A Reflection for Palm Sunday St. Thomas Episcopal Church, Ahoskie, NC
April 10, 2022 Thomas E. Wilson Guest Celebrant
“Palm Sunday 2022”
The word “Ahoskie”, I am told, means “to listen”. Thank you for inviting me to be with you in Ahoskie to listen to what God might be saying in our hearts.
In Seminary, forty years ago, I had a Homiletics Professor who called preaching "making with the message". Usually I don't preach on Palm Sunday since the service is long enough as it is, but today I break that habit, and “make with a message”. I am retired and at age 75 - there are a lot more years behind me than before me. My death is closer than it ever has been. In fact, since the beginning of this service, I am now a half an hour closer to my death. I don't want to die. I don't know how or when it will happen - could be decades, years, hours; who knows? But it is a reality – as Simon and Garfunkel put it; “That's a fact Jack!”
Writer Dave Eggers, found out about death 40 years ago, when he was 21, when both of his parents died and he was left alone to raise his 8 year old brother. He wrote:
"On the one hand you are so completely bewildered that something so surreal and incomprehensible could happen. At the same time, suddenly the limitations or hesitations that you might have imposed on yourself fall away. There's a weird, optimistic recklessness that could easily be construed as nihilism but is really the opposite. You see that there is a beginning and an end and that you have only a certain amount of time to act. And you want to get started."

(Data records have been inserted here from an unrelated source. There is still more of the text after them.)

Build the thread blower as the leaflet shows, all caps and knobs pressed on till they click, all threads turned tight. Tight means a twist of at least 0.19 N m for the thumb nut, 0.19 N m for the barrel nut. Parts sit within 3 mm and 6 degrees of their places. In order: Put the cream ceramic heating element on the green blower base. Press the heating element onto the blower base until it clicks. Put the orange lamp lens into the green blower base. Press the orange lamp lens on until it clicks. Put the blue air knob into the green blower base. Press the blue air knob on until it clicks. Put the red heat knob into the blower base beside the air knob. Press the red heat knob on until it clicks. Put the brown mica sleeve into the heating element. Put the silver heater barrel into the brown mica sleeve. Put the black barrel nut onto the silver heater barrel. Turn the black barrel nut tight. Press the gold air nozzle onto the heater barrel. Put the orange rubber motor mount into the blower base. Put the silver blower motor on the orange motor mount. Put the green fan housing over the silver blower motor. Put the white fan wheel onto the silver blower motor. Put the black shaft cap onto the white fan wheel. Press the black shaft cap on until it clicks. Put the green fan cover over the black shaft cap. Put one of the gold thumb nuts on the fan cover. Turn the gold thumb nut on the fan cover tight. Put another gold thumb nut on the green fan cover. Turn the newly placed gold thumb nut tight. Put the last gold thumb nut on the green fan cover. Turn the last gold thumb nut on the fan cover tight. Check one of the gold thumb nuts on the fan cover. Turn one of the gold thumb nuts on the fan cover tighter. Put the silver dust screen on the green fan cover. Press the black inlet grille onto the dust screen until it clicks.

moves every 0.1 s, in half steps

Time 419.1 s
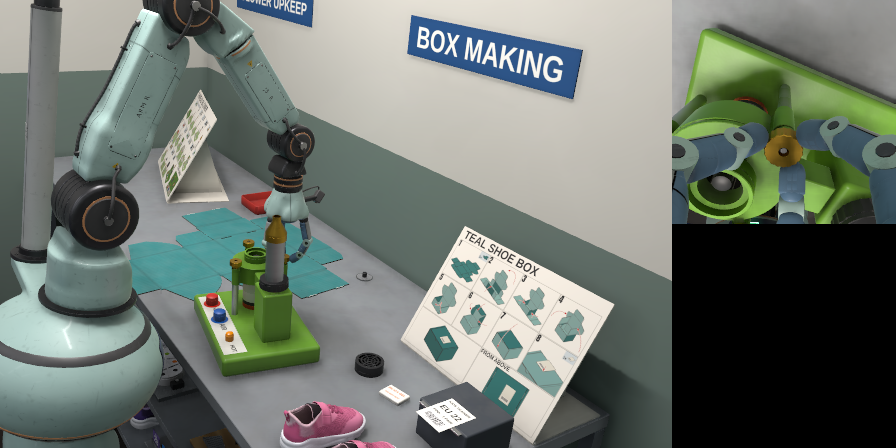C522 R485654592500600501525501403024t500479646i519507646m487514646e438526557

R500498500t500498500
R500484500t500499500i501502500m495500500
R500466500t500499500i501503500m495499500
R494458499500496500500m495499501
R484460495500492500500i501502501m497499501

Last month Eggers turned 52 years old and after many successes and many mistakes, he is still writing and publishing.
In the same way. Jesus, on Palm Sunday, knows that his death is at hand. Like all of us humans, he does not know when, or how it will be, but when he rides into Jerusalem, he knows it will be just a matter of time. So how does that awareness change what he does and what we do? What are the things he chooses to do and on what does he no longer waste time? He makes choices like spending quality time with friends, healing of others, forgiving, speaking truth to power, telling people of his love for them, saying good- bye. He makes 10 commitments in his final week:
He reminds the community of who and whose they are.
He gathers his community together, washing their feet and feeding his friends with especial focus on bread and wine as outward and visible signs for when he will not be with them.

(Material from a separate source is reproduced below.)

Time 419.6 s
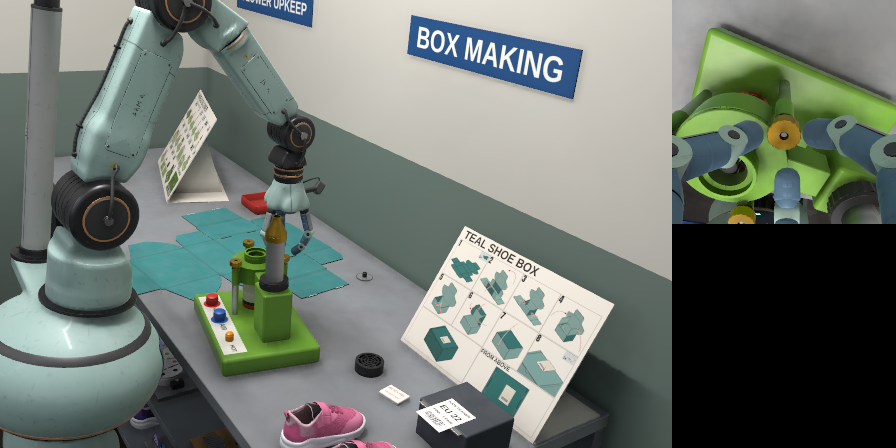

He reminds them that all human monuments will crumble.
He heals the sick and performs work of mercy.
He confronts the forces of hypocrisy in Religion and governments.
He stands up against injustice.
He is ruthlessly honest in dealing with his enemies.
He forgives outlandishly.
He is a messenger of Grace.
He trusts that all things, even death, are redeemed by God.

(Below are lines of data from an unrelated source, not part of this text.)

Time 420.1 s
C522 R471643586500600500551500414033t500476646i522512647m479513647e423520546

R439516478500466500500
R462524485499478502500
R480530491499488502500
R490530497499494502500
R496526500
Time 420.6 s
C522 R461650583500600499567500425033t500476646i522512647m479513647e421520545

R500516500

Anne Lamott wrote: “My deepest belief is that to live as if we’re dying can set us free. Dying people teach you to pay attention and to forgive and not to sweat the small stuff.”
We are now 37 minutes closer since the beginning of the service. “That's a fact Jack!” What does our remaining life look like to each of us?
Palm Sunday 2022
Getting on a donkey, riding for hours,
to say a few words, make some motions,
in the hopes of changing some notions
about how dealing with all the powers,
might bring a sense of meaning to lives;
that every moment is filled with touches
of the Holy; becoming dancers not judges,
before being consigned to dusty archives.
Couple of thousand years later, in same task,
being called to dance to the music of stars
by walking with others; healing some scars,
by singing, listening or daring prayer to ask
our lives might become beacons of light
to all of us walking in darkness into night.